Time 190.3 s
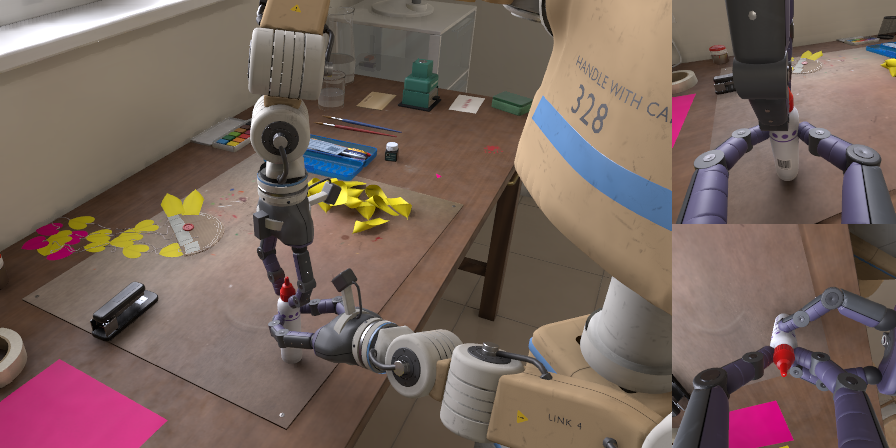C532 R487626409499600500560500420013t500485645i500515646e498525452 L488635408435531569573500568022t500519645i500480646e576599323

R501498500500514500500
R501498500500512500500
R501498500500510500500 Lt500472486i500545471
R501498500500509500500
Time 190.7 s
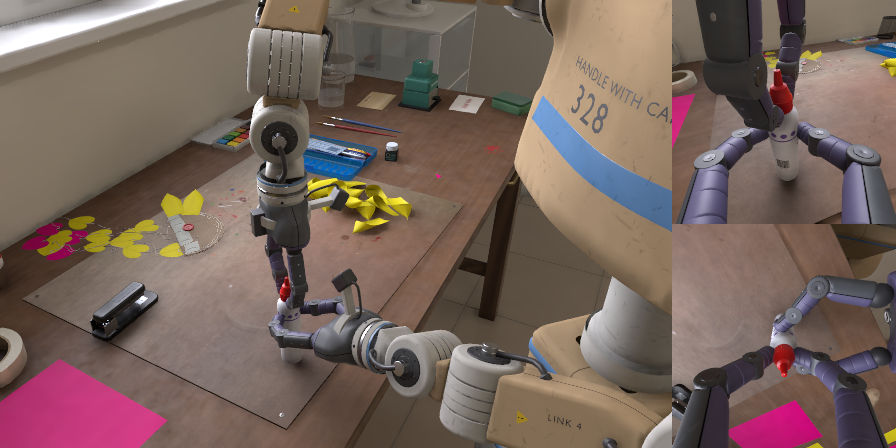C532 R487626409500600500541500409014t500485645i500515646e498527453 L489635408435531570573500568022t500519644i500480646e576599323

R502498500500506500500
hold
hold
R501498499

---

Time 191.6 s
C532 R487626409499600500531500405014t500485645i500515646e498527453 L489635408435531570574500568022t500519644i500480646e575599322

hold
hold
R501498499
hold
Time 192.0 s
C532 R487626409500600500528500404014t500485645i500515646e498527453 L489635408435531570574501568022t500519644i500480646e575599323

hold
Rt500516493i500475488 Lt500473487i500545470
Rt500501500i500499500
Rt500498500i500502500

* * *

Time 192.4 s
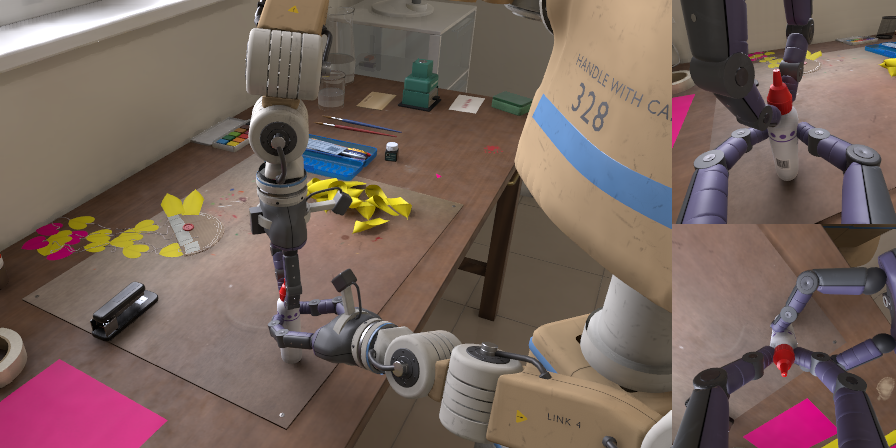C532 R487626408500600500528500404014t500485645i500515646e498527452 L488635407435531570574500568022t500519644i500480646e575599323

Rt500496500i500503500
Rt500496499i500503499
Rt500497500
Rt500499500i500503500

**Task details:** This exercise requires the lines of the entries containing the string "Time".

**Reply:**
Time 190.3 s
Time 190.7 s
Time 191.6 s
Time 192.0 s
Time 192.4 s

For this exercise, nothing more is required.